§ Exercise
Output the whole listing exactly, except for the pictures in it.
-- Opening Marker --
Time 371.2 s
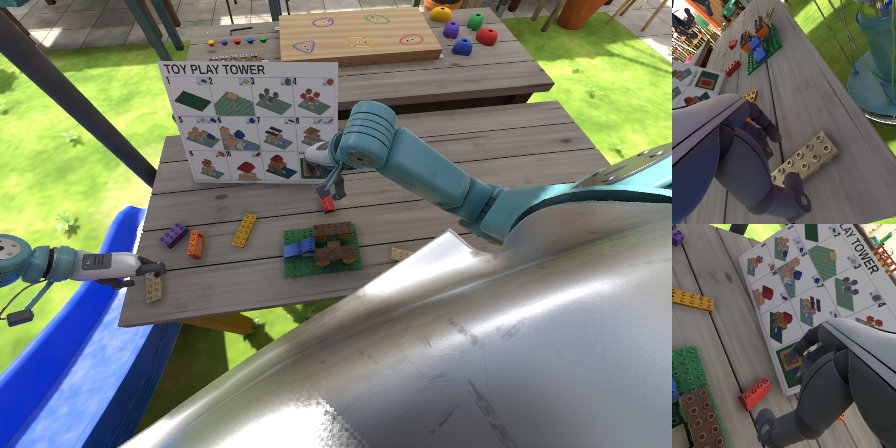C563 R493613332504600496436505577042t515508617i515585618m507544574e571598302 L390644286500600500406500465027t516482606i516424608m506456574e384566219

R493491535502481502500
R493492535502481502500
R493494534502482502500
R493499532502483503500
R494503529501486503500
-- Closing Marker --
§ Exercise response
Time 371.2 s
C563 R493613332504600496436505577042t515508617i515585618m507544574e571598302 L390644286500600500406500465027t516482606i516424608m506456574e384566219

R493491535502481502500
R493492535502481502500
R493494534502482502500
R493499532502483503500
R494503529501486503500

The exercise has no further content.